From: Scott Chase (ecphoric@hotmail.com)
Date: Wed 05 Mar 2003 - 06:58:50 GMT
>From: "Wade T. Smith" <wade.t.smith@verizon.net>
>Reply-To: memetics@mmu.ac.uk
>To: memetics@mmu.ac.uk
>Subject: Re: memetics-digest V1 #1299
>Date: Mon, 3 Mar 2003 07:47:44 -0500
>
>
>On Sunday, March 2, 2003, at 11:06 PM, memetics-digest wrote:
>
>>If you reproduced one of the artifacts
>>left by an Indian tribe to the degree that it couldn't be distinguished 
>>from
>>the original, wouldn't you have received the information contained in the
>>making of it?
>
>No. Please explain how I could? Xerox is not culture.
>
>
Going through the pains of handwriting an essay in cursive and photocopying 
that essay are not the same. You might make a good copy of a tool, but you 
may not now the context that was the undercurrent for creating that tool. 

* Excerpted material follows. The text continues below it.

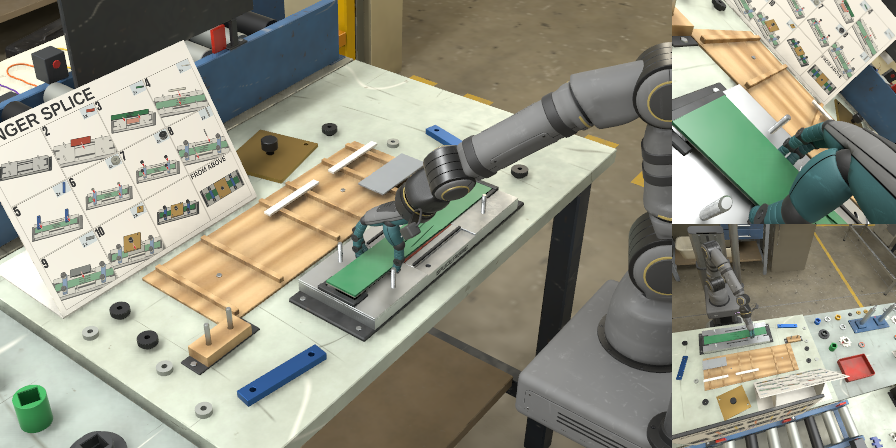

What if there was a ritual or ceremony involved in creating an artifact, but 
we have no clue as preserve in the historical record as to what these may 
have been. We can use a certan method to reconstruct thse tool, but how do 
we know we are gathering materials in the same way as the original or using 
the same method of construction? How would we know hat manner in with the 
gathering and construction methods were passed from generation to 
generation? How would we have a clue as to the milieu that the artifact was 
immersed within if this crucial information has been lost forever?